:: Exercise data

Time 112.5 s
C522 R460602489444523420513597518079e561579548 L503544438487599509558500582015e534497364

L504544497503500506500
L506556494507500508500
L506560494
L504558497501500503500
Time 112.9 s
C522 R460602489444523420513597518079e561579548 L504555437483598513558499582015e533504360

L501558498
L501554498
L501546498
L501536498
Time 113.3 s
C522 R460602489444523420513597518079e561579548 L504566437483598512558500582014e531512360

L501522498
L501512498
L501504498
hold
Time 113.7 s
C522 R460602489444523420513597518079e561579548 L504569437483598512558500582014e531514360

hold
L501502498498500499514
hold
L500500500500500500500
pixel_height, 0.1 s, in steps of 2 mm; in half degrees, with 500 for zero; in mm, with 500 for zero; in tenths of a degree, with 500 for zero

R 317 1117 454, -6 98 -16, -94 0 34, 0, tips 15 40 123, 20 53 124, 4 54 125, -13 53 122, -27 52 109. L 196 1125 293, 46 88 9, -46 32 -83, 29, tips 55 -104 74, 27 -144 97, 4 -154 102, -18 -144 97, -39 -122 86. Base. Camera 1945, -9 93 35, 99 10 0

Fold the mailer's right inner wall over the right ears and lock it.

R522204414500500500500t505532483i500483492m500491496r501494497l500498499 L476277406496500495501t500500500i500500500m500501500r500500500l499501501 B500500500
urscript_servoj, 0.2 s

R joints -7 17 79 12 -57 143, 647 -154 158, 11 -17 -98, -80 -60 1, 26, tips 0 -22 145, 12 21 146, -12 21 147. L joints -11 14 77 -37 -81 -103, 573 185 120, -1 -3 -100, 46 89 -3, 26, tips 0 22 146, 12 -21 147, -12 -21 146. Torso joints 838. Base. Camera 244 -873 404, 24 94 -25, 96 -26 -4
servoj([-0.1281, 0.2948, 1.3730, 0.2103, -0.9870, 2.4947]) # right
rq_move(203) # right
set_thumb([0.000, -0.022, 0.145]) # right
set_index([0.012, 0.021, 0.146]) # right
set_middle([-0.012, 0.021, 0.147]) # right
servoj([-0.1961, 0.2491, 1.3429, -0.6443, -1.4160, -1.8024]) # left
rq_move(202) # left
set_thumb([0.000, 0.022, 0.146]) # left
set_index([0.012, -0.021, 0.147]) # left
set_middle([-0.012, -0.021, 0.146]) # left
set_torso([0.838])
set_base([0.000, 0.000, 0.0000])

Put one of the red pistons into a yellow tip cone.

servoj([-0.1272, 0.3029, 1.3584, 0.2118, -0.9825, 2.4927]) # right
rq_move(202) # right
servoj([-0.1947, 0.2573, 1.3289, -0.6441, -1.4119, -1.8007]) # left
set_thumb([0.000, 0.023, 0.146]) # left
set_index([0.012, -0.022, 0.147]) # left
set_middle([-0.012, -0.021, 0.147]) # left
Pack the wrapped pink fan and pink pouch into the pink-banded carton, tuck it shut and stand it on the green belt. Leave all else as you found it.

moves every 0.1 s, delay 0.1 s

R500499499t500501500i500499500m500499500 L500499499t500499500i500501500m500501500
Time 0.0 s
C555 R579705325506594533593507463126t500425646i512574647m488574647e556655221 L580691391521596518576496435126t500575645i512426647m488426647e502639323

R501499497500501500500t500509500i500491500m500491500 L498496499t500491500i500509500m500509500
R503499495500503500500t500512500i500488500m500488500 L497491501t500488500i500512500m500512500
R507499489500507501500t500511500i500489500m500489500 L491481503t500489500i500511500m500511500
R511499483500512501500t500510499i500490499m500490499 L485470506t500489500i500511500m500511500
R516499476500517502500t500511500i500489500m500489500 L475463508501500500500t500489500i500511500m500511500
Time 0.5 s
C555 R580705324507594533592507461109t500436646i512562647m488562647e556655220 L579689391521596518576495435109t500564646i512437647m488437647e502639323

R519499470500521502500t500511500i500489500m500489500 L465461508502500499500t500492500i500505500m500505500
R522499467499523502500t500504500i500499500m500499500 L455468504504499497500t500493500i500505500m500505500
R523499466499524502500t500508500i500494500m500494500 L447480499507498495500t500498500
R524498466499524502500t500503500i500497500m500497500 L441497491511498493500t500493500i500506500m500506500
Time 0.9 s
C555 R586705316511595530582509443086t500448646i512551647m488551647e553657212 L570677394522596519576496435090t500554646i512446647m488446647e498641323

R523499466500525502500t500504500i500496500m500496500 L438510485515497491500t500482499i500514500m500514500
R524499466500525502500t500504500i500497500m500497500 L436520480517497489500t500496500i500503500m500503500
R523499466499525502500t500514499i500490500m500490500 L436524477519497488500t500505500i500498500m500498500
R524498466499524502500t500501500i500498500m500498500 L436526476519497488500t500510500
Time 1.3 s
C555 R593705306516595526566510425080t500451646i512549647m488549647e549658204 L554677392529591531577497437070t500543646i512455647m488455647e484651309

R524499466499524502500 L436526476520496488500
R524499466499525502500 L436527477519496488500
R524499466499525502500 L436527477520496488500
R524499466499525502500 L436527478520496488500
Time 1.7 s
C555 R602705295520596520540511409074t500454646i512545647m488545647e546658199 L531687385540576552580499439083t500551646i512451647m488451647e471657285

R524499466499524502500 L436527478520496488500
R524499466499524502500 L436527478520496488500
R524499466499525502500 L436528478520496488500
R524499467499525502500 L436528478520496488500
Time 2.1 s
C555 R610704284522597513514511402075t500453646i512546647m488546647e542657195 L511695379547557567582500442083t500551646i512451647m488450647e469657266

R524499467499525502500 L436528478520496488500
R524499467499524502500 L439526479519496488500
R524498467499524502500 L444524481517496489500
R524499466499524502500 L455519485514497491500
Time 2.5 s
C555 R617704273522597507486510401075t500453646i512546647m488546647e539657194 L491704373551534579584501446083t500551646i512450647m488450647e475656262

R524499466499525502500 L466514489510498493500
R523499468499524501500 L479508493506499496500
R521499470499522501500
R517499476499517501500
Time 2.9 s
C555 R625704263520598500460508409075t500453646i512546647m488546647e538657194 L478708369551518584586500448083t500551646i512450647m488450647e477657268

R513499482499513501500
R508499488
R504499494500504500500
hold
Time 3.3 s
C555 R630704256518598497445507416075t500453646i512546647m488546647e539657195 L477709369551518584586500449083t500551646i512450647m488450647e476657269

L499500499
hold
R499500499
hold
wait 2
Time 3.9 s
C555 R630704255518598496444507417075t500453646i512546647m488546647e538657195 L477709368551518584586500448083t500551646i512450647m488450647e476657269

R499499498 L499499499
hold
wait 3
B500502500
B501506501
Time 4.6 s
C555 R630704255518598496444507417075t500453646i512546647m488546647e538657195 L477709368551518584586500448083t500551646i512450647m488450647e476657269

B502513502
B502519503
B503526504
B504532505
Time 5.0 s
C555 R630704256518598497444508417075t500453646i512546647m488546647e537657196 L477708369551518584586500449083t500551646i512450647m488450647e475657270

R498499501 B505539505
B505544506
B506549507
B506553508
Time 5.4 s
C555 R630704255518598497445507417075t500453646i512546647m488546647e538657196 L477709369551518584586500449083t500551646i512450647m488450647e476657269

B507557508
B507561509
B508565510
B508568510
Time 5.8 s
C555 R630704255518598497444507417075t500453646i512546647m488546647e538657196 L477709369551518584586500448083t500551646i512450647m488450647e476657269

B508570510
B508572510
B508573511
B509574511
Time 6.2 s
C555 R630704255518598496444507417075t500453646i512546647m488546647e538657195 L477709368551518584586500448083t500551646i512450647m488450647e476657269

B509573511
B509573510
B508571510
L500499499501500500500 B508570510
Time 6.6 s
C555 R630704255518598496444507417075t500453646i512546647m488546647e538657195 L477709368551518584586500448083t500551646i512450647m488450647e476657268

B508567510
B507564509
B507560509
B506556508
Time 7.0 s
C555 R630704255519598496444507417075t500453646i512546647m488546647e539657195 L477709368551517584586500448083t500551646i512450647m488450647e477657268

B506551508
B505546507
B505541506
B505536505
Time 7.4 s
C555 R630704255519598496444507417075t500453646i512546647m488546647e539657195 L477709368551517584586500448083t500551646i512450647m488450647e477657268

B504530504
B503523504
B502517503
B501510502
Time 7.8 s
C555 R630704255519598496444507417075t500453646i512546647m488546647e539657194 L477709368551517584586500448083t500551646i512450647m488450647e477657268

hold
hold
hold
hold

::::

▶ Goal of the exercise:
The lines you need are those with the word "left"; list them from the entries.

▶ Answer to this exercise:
servoj([-0.1961, 0.2491, 1.3429, -0.6443, -1.4160, -1.8024]) # left
rq_move(202) # left
set_thumb([0.000, 0.022, 0.146]) # left
set_index([0.012, -0.021, 0.147]) # left
set_middle([-0.012, -0.021, 0.146]) # left
servoj([-0.1947, 0.2573, 1.3289, -0.6441, -1.4119, -1.8007]) # left
set_thumb([0.000, 0.023, 0.146]) # left
set_index([0.012, -0.022, 0.147]) # left
set_middle([-0.012, -0.021, 0.147]) # left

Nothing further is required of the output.